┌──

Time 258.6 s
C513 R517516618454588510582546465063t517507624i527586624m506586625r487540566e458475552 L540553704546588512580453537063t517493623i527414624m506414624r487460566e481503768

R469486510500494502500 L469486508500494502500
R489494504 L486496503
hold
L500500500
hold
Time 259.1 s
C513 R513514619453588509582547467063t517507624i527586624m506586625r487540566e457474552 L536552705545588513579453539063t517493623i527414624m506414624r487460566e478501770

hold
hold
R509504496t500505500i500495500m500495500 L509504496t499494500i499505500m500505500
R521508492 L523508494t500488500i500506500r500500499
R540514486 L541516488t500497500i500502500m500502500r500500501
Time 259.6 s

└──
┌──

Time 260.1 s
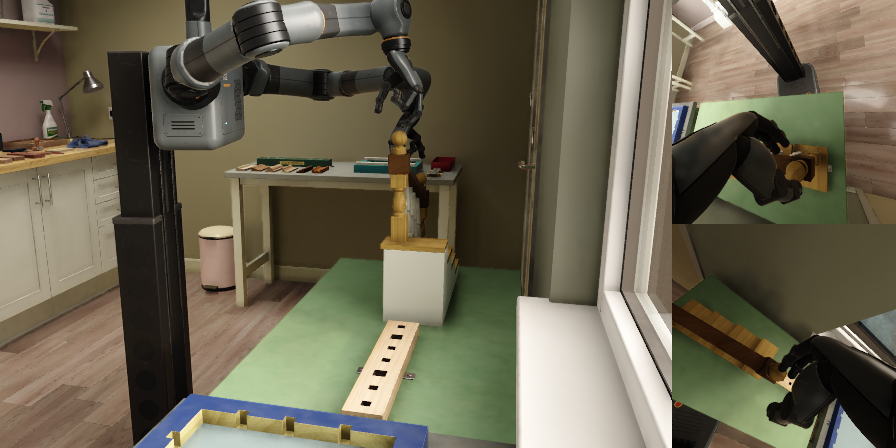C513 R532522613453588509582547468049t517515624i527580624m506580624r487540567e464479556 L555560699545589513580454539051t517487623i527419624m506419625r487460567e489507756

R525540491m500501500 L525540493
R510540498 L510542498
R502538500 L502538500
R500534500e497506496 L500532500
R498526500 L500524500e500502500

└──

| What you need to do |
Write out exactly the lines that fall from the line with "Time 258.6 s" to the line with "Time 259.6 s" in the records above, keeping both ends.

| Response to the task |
Time 258.6 s
C513 R517516618454588510582546465063t517507624i527586624m506586625r487540566e458475552 L540553704546588512580453537063t517493623i527414624m506414624r487460566e481503768

R469486510500494502500 L469486508500494502500
R489494504 L486496503
hold
L500500500
hold
Time 259.1 s
C513 R513514619453588509582547467063t517507624i527586624m506586625r487540566e457474552 L536552705545588513579453539063t517493623i527414624m506414624r487460566e478501770

hold
hold
R509504496t500505500i500495500m500495500 L509504496t499494500i499505500m500505500
R521508492 L523508494t500488500i500506500r500500499
R540514486 L541516488t500497500i500502500m500502500r500500501
Time 259.6 s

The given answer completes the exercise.